There are three other major methods for heating worth noting: ion cyclotron resonance heating (ICRH), electron cyclotron resonance heating (ECRH), and lower-hybrid heating (LHH). In cyclotron heating, a high-frequency electric field is launched into the plasma, and its frequency is adjusted to match the gyration frequency of the particles as they rotate around in the magnetic field. These circular Larmor orbits were shown in Fig. 4.9. The electric field changes its direction at the cyclotron frequency, so that as the particle moves in a circle and changes its direction, the electric field follows it so that it is always pushing the particle. Those particles that start out out-of-phase are decelerated by the field but then get into phase and are pushed. They collide with one another to thermalize, thus raising the tempera­ture of the whole gas. This works for both ions and electrons, but the technology is entirely different.

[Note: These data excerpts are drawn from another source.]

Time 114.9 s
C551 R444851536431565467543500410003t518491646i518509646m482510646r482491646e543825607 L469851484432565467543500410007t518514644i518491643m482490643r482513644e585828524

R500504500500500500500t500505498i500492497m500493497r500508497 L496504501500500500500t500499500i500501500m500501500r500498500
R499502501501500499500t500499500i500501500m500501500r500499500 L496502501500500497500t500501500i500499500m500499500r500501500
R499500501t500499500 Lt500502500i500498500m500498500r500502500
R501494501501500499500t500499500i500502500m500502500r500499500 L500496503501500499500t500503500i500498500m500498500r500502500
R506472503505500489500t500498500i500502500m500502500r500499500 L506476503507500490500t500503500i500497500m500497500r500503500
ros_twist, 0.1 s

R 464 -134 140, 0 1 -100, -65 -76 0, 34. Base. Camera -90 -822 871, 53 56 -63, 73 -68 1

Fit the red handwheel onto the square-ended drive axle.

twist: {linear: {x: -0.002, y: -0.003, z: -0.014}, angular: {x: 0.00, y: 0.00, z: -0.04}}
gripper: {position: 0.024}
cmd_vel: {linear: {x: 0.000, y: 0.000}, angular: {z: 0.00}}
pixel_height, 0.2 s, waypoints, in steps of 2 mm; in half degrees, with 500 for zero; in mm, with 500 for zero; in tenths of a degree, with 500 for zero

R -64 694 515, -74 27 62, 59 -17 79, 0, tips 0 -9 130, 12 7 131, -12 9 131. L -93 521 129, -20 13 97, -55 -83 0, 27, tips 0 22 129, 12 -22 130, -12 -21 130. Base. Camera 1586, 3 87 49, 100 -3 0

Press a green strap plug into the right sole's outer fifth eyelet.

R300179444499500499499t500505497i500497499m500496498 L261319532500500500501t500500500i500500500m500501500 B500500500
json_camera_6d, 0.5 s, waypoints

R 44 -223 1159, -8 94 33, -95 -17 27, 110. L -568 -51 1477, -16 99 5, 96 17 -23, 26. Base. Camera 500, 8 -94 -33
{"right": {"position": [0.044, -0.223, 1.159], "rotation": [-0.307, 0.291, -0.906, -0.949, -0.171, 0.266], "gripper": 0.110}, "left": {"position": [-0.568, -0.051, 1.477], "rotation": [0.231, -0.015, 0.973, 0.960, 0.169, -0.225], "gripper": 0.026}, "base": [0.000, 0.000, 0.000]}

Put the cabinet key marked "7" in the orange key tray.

ICRH requires power generators with frequency in the tens of MHz (million cycles per second). This is in the radiofrequency range, between the bands used by AM and FM radios. Therefore, the generators are like those used by radio stations, only more powerful. The antenna, however, is not mounted on tall towers. It is a series of coils inside the vacuum chamber of a tokamak but outside the plasma, so that it does not get damaged.

ECRH requires generators of the much higher cyclotron frequency of electrons, around 50 GHz (billion cycles per second). This is in the microwave range. Microwave ovens and some telephones operate at the standard frequency of 2.4 GHz, some 20 times lower. The magnetron that is used in microwave ovens puts out about a kilowatt of power. In fusion, special gyrotrons have been developed which can produce tens of megawatts continuously. As in a microwave oven, ECRH does not need an antenna; the waves go through a hole. A very useful feature of cyclotron heating is that it is localized. Cyclotrons work because the frequency does not change with particle energy (until it goes beyond an MeV), but the fre­quency does change with magnetic field. Since the magnetic field in a tokamak is not the same everywhere, this means that only the plasma located at the right mag­netic field gets heated, and this position can be changed by changing the frequency. We have seen how the profile of the tokamak current can change the magnetic topology and the q-value of the rotational transform. Localized heating can change all this, giving operators a way to control the stability of the tokamak.

Heating can also be accomplished by launching waves into the plasma using different frequencies and different types of antennas. These waves bear names like lower-hybrid wave or fast Alfven wave and belong to a large array of waves that can exist in a magnetized plasma. By contrast, the unmagnetized, un-ionized air that we breathe can support only two kinds of waves, light and sound. It remains to be seen whether wave heating will be practical in a real fusion reactor.